I sincerely hope that Jo’s carefully crafted message about the book will reach critical legal scholars. When the editors invited me to contribute to the book series New Trajectories in Law, my immediate reaction was that although I draw from critical legal scholarship, my work cannot be seen as legal, let alone critical legal scholarship. The editors took me to task on this, enabled me to see the internal relation of my work to critical legal scholarship, and unburdened me from this question. This left me with the challenging task of articulating a critical theory of citizenship. This was a task I accepted with more trepidation than jubilation. Jo captures this tension with a really great effect. In just a few paragraphs, Jo articulates so well how Citizenship theorises law by showing it as an apparatus of government, distinguishing between the laws of citizenship and citizenship laws, and between laws of citizenship and practices of citizenship. It is not that Jo is convinced these distinctions can be maintained successfully when studying the effects of the law. But Jo shows by making such distinctions as between ‘soft’ and ‘hard’ laws, we can conduct more subtle and nuanced studies of citizenship and law. Thus, she teases a key point from the book by saying that ‘perhaps, in fact, the whole concept of citizenship law is not as susceptible to drawing neat distinctions as might be thought at first sight.’

All this and more comes to sharper relief when Jelena and Igor illustrate a specific experience of a struggle over citizenship in Serbia. Their anatomy of a student movement is hopeful but cautious. They deftly show how the eruption of a series of events, directly resulting from students protesting, occupying their faculties, and self-organising through so-called plenums, connected all forms of oppression that remained separate and fragmented into an interconnected struggle—a scandal of politics when a movement articulates clearly what is at stake as a common ground. They show how such an eruption can start from modest and minimal demands and grow into transformative, if not revolutionary, claims. Calling for resistance as effective and enduring organising with the most mundane and thus most obvious habits and practices for transforming them into revolutionary claims, Jelena and Igor clarify the task in hand. They remind us that resistances for connecting struggles against authoritarianism for building a larger force are hard, but it is enduring work that we become aware when its results erupt.

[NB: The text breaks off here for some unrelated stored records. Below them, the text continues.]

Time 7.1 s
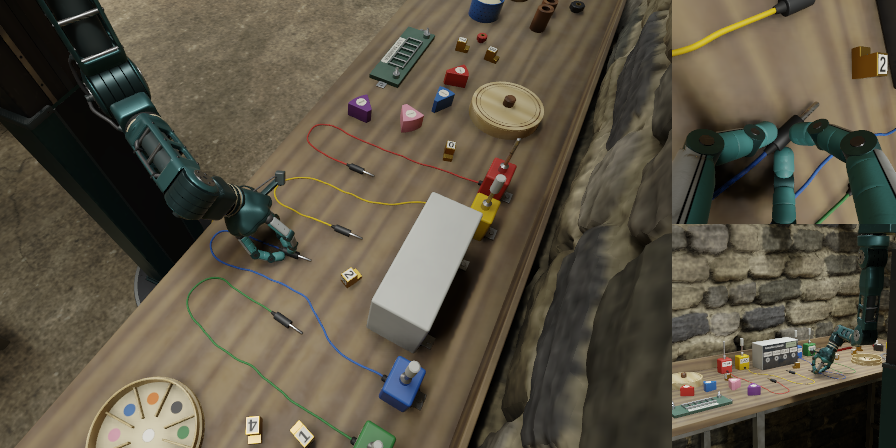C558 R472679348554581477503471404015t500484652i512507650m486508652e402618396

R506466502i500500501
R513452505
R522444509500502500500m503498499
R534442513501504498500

A generation of critical scholars on citizenship has revealed its role in dividing a polity into citizens and non-citizens as categories and classes. This institution has profoundly shaped the 21st century if not our imaginary of politics in the last 25 centuries. We now better understand how it governs the relationship between a polity and its people, granting differentiated rights and obligations while simultaneously categorising and classifying the world’s peoples. A critical theory of citizenship demonstrates its dual nature as both an institution of domination and emancipation. This involves examining the struggles of those who protect privileges and those who oppose being categorised or classified as second-class or non-citizens. We are collectively developing such a theory by analysing intersecting rights and connecting them to broader social struggles, which provide meaning to citizenship itself. As my reviewers amply demonstrate, if the book contributes to this collective endeavour, it also highlights the immense theoretical and practical challenges ahead.